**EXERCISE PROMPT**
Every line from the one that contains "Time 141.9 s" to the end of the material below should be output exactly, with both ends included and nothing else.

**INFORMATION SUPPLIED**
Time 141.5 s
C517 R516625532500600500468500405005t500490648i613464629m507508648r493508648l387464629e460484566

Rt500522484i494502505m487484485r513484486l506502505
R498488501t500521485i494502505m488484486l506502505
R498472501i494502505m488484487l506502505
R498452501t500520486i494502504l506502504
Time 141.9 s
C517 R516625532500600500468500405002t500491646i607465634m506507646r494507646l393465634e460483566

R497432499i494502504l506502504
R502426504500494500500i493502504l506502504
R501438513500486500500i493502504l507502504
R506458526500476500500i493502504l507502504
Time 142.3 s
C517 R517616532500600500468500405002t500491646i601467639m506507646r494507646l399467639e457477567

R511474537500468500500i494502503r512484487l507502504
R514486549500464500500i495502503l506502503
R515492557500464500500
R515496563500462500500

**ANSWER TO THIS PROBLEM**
Time 141.9 s
C517 R516625532500600500468500405002t500491646i607465634m506507646r494507646l393465634e460483566

R497432499i494502504l506502504
R502426504500494500500i493502504l506502504
R501438513500486500500i493502504l507502504
R506458526500476500500i493502504l507502504
Time 142.3 s
C517 R517616532500600500468500405002t500491646i601467639m506507646r494507646l399467639e457477567

R511474537500468500500i494502503r512484487l507502504
R514486549500464500500i495502503l506502503
R515492557500464500500
R515496563500462500500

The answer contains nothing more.